By Jim Taylor, Editor MACS ACtion Magazine
Electric vehicles and their plug-in hybrid cousins are putting governments in a bind. On one hand many governments – seeking the benefits of cleaner air and reduced fuel use – are willing to grant tax breaks or other incentives to encourage car buyers to step up. On the other hand, many governments – particularly at the state and municipal levels – can’t afford it.
Incentives of one kind or another are in place in almost every developed country, and as sales of e-vehicles increase, bean counters in every national capital and many U.S. states are looking at what they’re giving away to encourage this new market.

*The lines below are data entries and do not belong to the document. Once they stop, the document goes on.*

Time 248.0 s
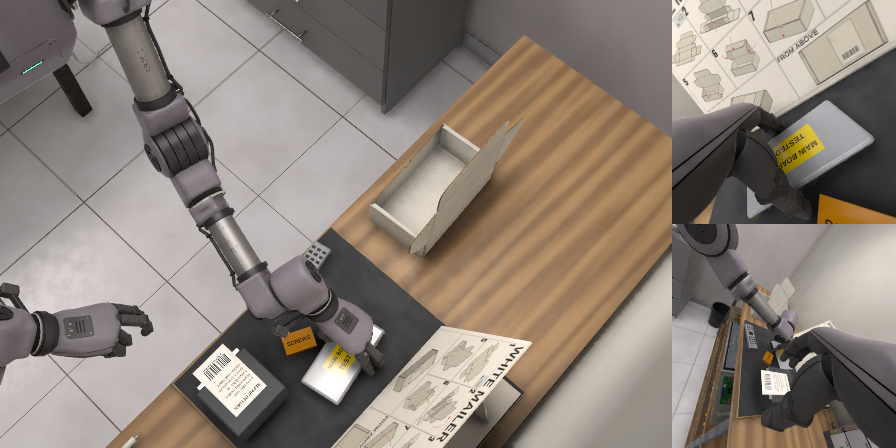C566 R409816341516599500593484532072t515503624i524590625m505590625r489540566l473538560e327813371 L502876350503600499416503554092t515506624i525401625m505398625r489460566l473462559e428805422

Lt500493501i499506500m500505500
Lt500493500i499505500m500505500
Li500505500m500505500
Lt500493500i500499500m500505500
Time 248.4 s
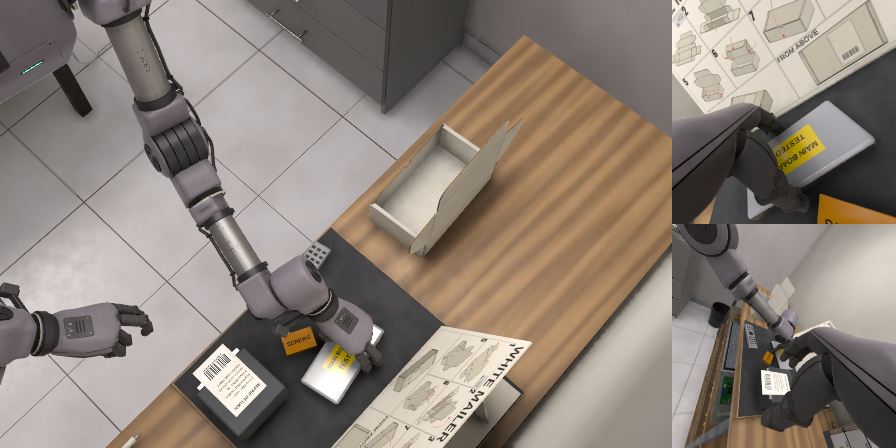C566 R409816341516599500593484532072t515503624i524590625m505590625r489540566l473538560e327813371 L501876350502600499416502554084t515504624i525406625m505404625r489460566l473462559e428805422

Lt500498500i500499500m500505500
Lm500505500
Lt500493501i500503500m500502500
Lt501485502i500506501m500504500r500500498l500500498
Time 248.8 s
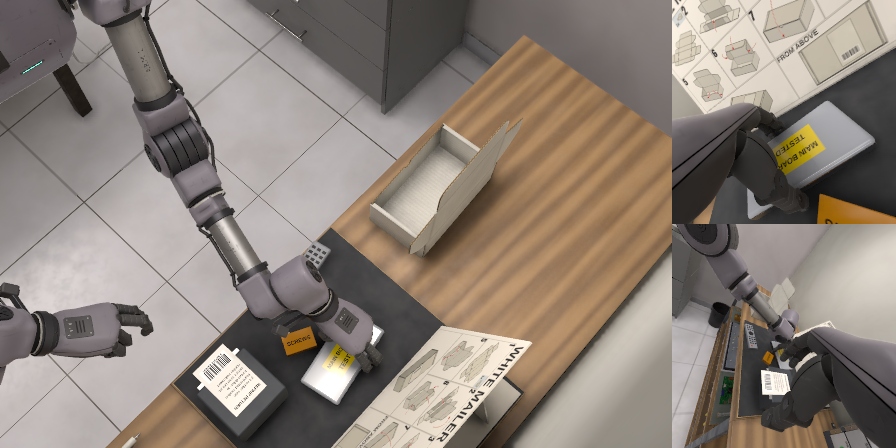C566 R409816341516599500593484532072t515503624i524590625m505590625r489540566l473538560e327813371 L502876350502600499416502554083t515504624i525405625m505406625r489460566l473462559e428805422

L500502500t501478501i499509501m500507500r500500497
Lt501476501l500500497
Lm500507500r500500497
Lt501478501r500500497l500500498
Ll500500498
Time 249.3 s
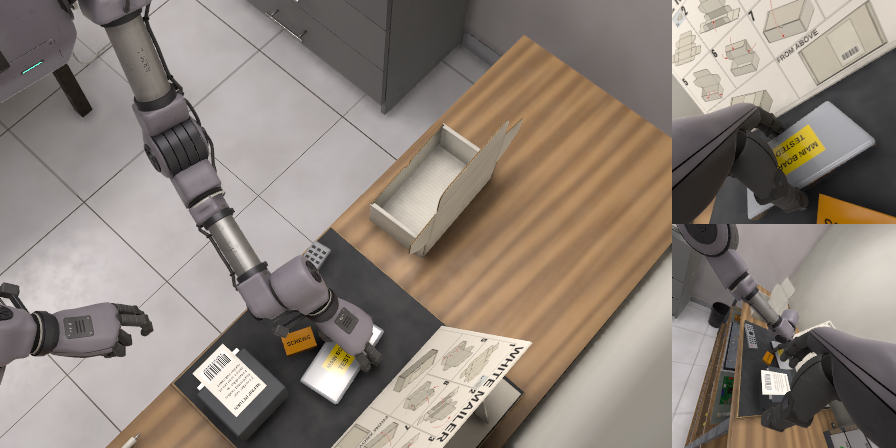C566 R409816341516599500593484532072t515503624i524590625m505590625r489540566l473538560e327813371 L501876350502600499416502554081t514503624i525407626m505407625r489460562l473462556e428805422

Additionally, in areas where EV sales haven’t been a success, governments are wondering why they set up the plan in the first place. Many countries include the purchase subsidies within their grant budgets to support new technologies, but program managers now ask if the money wouldn’t be better spent on developing more efficient products rather than helping the purchaser.

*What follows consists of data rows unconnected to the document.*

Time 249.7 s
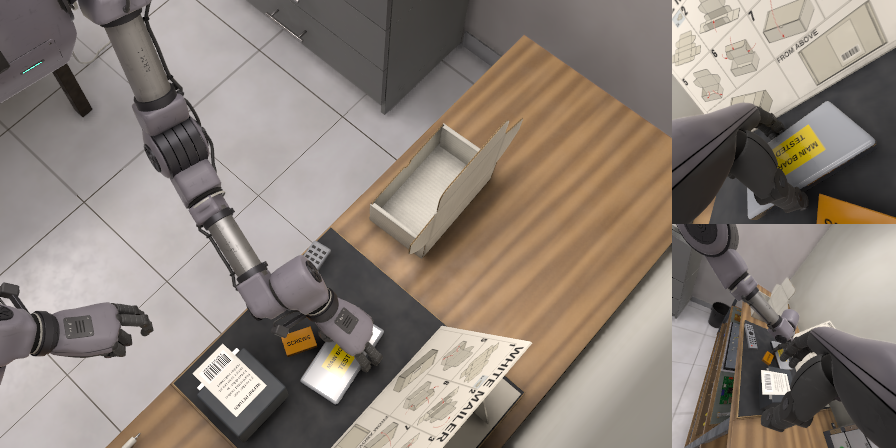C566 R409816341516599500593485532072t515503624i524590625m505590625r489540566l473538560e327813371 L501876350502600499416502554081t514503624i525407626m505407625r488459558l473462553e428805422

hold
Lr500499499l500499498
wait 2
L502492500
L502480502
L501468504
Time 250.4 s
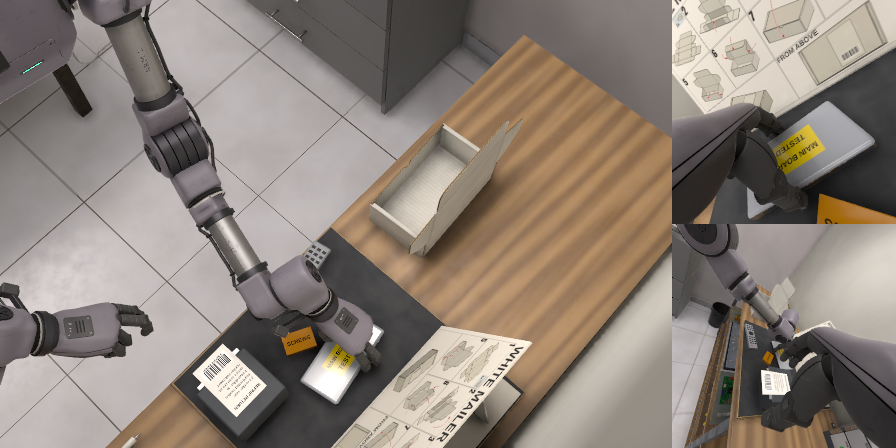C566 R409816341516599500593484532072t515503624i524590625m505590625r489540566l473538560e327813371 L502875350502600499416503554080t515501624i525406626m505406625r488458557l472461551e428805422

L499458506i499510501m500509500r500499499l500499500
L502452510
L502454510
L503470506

The debate is worldwide, and particularly strong in Europe where many national economies are shaky at best and every Euro counts. Germany, France, the United Kingdom, Spain and other countries are all re-evaluating their national position on providing incentives to EV buyers. Do purchasers choose the vehicle because of the incentive, or would more buy the same car if the price were lower?
The topic has also come up in this country as well, but since it’s occasionally mentioned in political campaigns we’ll steer around it here. However it is fair to say that the Federal government is closely examining the incentives and tax credits provided to buyers of electric and hybrid vehicles, and California has already substantially cut its rebates to ease the state’s fiscal crisis.
Planners and analysts are also concerned about the loss of fuel taxes as alternate powerplants allow drivers to purchase less petroleum-based fuels.
Industry observers say that the present slow-but-steady sales of EV’s in this country show that government incentives are insufficient to encourage buyers. The key to sales, they say, will be a combination of lower prices, excellent performance, and increased availability of charging stations.